第262話-2 彼女はスケルトンの軍勢と対決する
北門、西門と状況を確認し、それぞれカトリナには『石壁』を築く位置を確認した。昨日よりは少ない魔力で作成できるだろうと彼女は自信のほどを見せていた。
『魔力の大盤振る舞いってのも善し悪しだからな』
転換効率が悪いのは、魔力錬成の練度が低いからだと『魔剣』は呟く。魔力がある事を知ってから、彼女はほぼ二十四時間魔力の練成に費やした期間が二年ほどある。元々多い魔力を余すことなく、無駄の無いようにコントロール
するための期間がそれほど必要であった。
元々、薬師として勉強してきた過程から、その操作の多くはポーションの作成という形で結実するのだが、そのノウハウはリリアルの魔術師の基礎がポーションの錬成にあることからも見て取れるだろう。

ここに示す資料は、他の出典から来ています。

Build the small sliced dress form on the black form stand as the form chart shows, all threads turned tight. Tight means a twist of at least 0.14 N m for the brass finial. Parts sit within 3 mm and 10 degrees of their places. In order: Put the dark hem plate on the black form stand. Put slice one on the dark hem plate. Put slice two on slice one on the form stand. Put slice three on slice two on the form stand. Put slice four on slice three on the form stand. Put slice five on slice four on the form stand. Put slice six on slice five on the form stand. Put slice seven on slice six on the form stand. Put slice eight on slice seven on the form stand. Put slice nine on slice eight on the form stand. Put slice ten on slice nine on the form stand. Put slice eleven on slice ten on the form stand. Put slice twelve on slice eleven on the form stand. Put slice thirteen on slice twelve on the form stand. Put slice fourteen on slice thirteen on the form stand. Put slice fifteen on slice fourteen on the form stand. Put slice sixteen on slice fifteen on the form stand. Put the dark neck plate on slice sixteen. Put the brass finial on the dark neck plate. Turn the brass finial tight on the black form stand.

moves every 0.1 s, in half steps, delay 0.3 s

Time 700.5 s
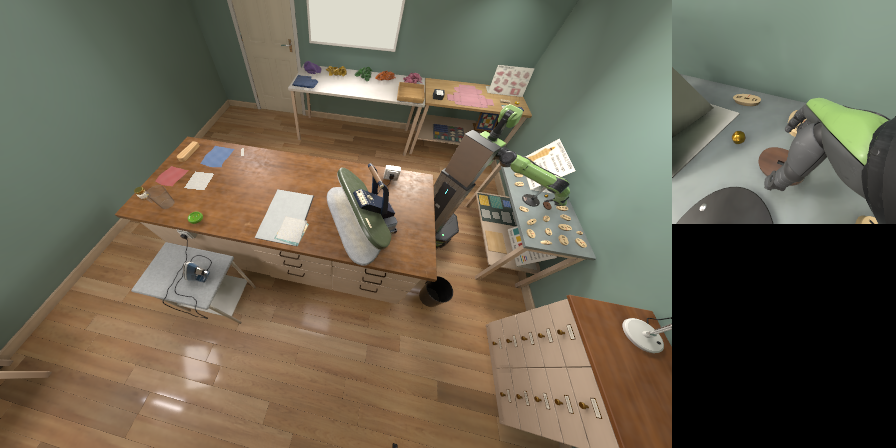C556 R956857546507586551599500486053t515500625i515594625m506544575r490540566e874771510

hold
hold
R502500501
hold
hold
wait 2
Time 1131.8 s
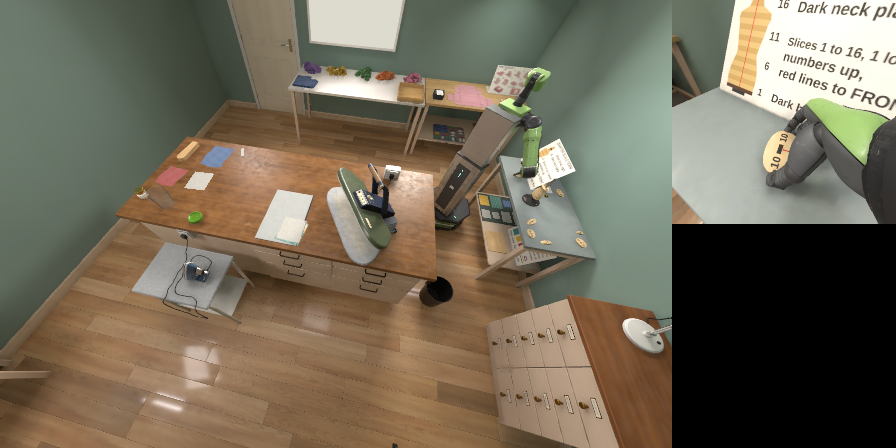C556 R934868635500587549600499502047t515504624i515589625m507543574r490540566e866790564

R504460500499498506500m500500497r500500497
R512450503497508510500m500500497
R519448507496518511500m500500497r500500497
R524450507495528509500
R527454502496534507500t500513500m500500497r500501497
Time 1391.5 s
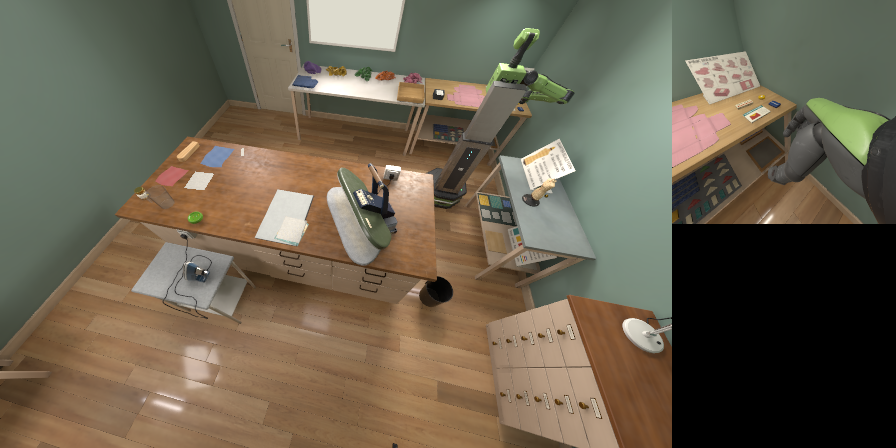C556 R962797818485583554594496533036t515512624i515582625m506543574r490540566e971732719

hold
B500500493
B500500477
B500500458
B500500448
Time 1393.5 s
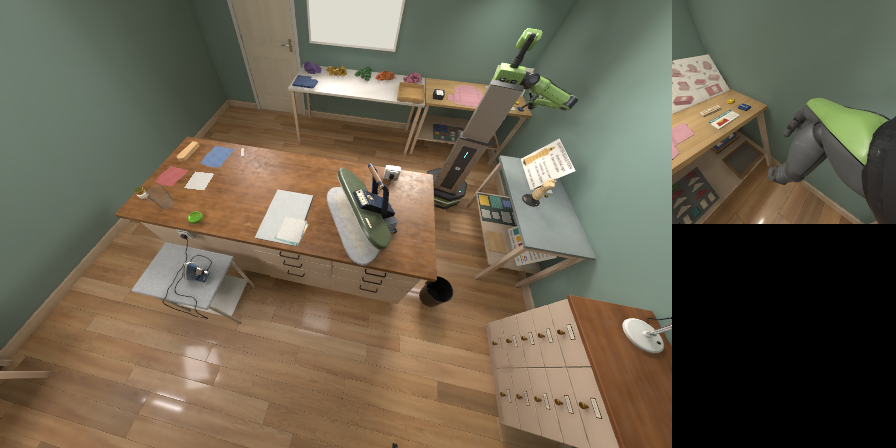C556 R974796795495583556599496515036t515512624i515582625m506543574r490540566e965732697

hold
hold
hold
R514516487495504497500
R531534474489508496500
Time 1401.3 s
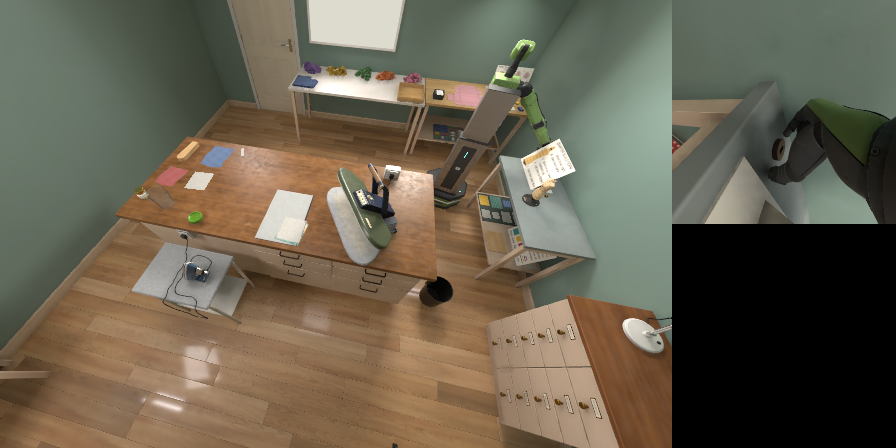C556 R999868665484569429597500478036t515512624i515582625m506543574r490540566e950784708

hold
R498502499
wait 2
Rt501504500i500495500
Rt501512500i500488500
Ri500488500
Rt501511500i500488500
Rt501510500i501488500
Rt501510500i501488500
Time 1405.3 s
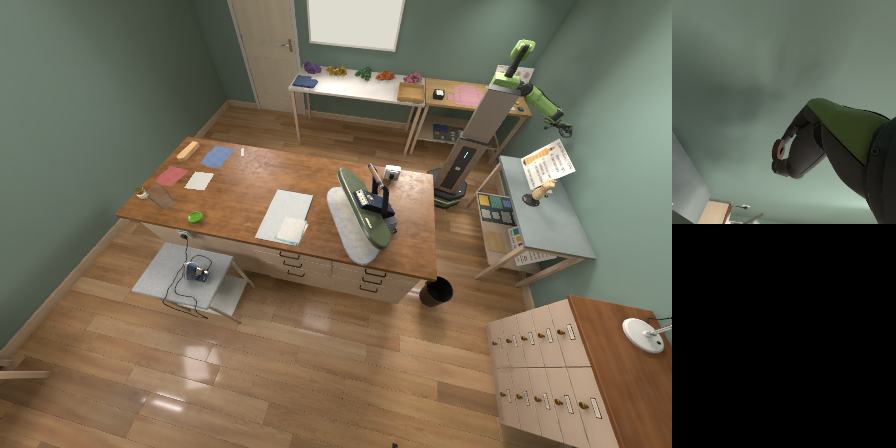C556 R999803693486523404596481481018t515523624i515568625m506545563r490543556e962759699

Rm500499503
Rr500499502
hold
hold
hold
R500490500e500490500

「公爵令嬢がポーション錬成は行わないもの。王族・高位貴族の令嬢には習うべき社交や政治的な知識、外国の言語文化など多数あるのだから」
『お前だって、古代語・帝国語・連合王国語・法国語・サラセン語だって読み書き会話までできるじゃねぇか』
てへぺろ、ペンタリンガルな彼女である。コミュニケーションは苦手だが、ツールは豊富なのだ。
「まあ、見ておけ」
最後の西門、カトリナは前日よりも簡単に『石壁』を作成し、魔力切れによる失神もせずに済んだ。昨日同様、見事な仕上がりだ。

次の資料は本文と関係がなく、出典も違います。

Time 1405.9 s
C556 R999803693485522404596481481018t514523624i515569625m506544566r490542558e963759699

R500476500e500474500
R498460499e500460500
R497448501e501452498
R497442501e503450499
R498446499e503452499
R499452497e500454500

周囲からは『流石聖女様』等と声が上がっている。聖女じゃないけどな。
満足げなカトリナは振り返ると、彼女に言い放つ。
「休憩を入れれば、夕方同じようにすることは容易かろう。ほれ、アリー次はお前の番だぞ」
「そんな順番無いわよ。それでも、日没前に終わらせたいから、九時課の鐘で始めるわ」
『九時課』とは、午後三時に相当する。教会の鐘の鳴る時刻だ。一体何をするつもりだという質問には答えず、彼女は準備があると一旦城壁を後にする。必要なものがあるからだ。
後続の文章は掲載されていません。